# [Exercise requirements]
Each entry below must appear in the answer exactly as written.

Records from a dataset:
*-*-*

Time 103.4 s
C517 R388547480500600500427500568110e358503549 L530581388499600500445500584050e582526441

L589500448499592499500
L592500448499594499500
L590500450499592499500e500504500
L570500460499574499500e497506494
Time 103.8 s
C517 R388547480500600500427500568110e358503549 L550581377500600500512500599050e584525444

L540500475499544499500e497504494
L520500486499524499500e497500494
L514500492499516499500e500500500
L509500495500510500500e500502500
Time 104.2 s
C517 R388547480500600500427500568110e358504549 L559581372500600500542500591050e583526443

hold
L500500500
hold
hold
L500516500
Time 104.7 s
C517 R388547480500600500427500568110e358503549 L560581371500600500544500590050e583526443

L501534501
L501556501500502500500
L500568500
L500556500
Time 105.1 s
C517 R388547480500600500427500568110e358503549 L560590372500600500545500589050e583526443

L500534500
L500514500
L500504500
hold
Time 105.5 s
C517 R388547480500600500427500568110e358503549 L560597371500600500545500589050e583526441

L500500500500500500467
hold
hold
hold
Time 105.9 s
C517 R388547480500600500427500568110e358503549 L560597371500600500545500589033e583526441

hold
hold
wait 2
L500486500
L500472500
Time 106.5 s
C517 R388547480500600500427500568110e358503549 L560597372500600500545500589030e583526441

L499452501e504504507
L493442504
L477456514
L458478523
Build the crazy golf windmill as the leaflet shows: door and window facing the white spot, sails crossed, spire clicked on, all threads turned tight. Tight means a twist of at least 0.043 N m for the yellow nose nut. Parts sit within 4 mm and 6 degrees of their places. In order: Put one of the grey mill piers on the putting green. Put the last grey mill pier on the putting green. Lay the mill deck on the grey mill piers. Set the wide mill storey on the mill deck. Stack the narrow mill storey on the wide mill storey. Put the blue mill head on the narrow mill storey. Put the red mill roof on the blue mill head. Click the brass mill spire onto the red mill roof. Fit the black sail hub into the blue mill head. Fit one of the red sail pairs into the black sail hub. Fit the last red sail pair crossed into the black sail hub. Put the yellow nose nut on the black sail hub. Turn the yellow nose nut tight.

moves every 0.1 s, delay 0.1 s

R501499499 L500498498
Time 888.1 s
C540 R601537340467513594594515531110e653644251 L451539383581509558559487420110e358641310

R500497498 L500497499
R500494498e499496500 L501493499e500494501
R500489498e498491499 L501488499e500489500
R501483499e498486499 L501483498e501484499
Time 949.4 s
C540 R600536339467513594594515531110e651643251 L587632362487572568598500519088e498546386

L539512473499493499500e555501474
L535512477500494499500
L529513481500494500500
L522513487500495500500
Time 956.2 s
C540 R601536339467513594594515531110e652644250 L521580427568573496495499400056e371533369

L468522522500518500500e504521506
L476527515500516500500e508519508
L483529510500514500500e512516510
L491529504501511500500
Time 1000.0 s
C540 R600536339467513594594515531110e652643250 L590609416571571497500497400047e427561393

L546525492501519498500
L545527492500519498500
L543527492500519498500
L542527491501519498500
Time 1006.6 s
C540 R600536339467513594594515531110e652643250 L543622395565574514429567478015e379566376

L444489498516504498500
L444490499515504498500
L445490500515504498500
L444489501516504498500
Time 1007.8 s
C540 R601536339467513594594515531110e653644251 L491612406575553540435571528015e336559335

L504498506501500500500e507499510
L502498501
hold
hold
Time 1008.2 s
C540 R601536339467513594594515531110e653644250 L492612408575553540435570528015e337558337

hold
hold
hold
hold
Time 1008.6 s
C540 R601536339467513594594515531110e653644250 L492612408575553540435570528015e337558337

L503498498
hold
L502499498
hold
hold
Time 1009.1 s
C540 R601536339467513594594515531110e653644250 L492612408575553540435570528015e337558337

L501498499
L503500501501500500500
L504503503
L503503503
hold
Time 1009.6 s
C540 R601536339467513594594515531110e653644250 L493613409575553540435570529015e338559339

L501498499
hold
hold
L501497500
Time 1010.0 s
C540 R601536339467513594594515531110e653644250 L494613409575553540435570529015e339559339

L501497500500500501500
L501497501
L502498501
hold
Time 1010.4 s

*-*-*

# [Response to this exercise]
Time 103.4 s
C517 R388547480500600500427500568110e358503549 L530581388499600500445500584050e582526441

L589500448499592499500
L592500448499594499500
L590500450499592499500e500504500
L570500460499574499500e497506494
Time 103.8 s
C517 R388547480500600500427500568110e358503549 L550581377500600500512500599050e584525444

L540500475499544499500e497504494
L520500486499524499500e497500494
L514500492499516499500e500500500
L509500495500510500500e500502500
Time 104.2 s
C517 R388547480500600500427500568110e358504549 L559581372500600500542500591050e583526443

hold
L500500500
hold
hold
L500516500
Time 104.7 s
C517 R388547480500600500427500568110e358503549 L560581371500600500544500590050e583526443

L501534501
L501556501500502500500
L500568500
L500556500
Time 105.1 s
C517 R388547480500600500427500568110e358503549 L560590372500600500545500589050e583526443

L500534500
L500514500
L500504500
hold
Time 105.5 s
C517 R388547480500600500427500568110e358503549 L560597371500600500545500589050e583526441

L500500500500500500467
hold
hold
hold
Time 105.9 s
C517 R388547480500600500427500568110e358503549 L560597371500600500545500589033e583526441

hold
hold
wait 2
L500486500
L500472500
Time 106.5 s
C517 R388547480500600500427500568110e358503549 L560597372500600500545500589030e583526441

L499452501e504504507
L493442504
L477456514
L458478523
Build the crazy golf windmill as the leaflet shows: door and window facing the white spot, sails crossed, spire clicked on, all threads turned tight. Tight means a twist of at least 0.043 N m for the yellow nose nut. Parts sit within 4 mm and 6 degrees of their places. In order: Put one of the grey mill piers on the putting green. Put the last grey mill pier on the putting green. Lay the mill deck on the grey mill piers. Set the wide mill storey on the mill deck. Stack the narrow mill storey on the wide mill storey. Put the blue mill head on the narrow mill storey. Put the red mill roof on the blue mill head. Click the brass mill spire onto the red mill roof. Fit the black sail hub into the blue mill head. Fit one of the red sail pairs into the black sail hub. Fit the last red sail pair crossed into the black sail hub. Put the yellow nose nut on the black sail hub. Turn the yellow nose nut tight.

moves every 0.1 s, delay 0.1 s

R501499499 L500498498
Time 888.1 s
C540 R601537340467513594594515531110e653644251 L451539383581509558559487420110e358641310

R500497498 L500497499
R500494498e499496500 L501493499e500494501
R500489498e498491499 L501488499e500489500
R501483499e498486499 L501483498e501484499
Time 949.4 s
C540 R600536339467513594594515531110e651643251 L587632362487572568598500519088e498546386

L539512473499493499500e555501474
L535512477500494499500
L529513481500494500500
L522513487500495500500
Time 956.2 s
C540 R601536339467513594594515531110e652644250 L521580427568573496495499400056e371533369

L468522522500518500500e504521506
L476527515500516500500e508519508
L483529510500514500500e512516510
L491529504501511500500
Time 1000.0 s
C540 R600536339467513594594515531110e652643250 L590609416571571497500497400047e427561393

L546525492501519498500
L545527492500519498500
L543527492500519498500
L542527491501519498500
Time 1006.6 s
C540 R600536339467513594594515531110e652643250 L543622395565574514429567478015e379566376

L444489498516504498500
L444490499515504498500
L445490500515504498500
L444489501516504498500
Time 1007.8 s
C540 R601536339467513594594515531110e653644251 L491612406575553540435571528015e336559335

L504498506501500500500e507499510
L502498501
hold
hold
Time 1008.2 s
C540 R601536339467513594594515531110e653644250 L492612408575553540435570528015e337558337

hold
hold
hold
hold
Time 1008.6 s
C540 R601536339467513594594515531110e653644250 L492612408575553540435570528015e337558337

L503498498
hold
L502499498
hold
hold
Time 1009.1 s
C540 R601536339467513594594515531110e653644250 L492612408575553540435570528015e337558337

L501498499
L503500501501500500500
L504503503
L503503503
hold
Time 1009.6 s
C540 R601536339467513594594515531110e653644250 L493613409575553540435570529015e338559339

L501498499
hold
hold
L501497500
Time 1010.0 s
C540 R601536339467513594594515531110e653644250 L494613409575553540435570529015e339559339

L501497500500500501500
L501497501
L502498501
hold
Time 1010.4 s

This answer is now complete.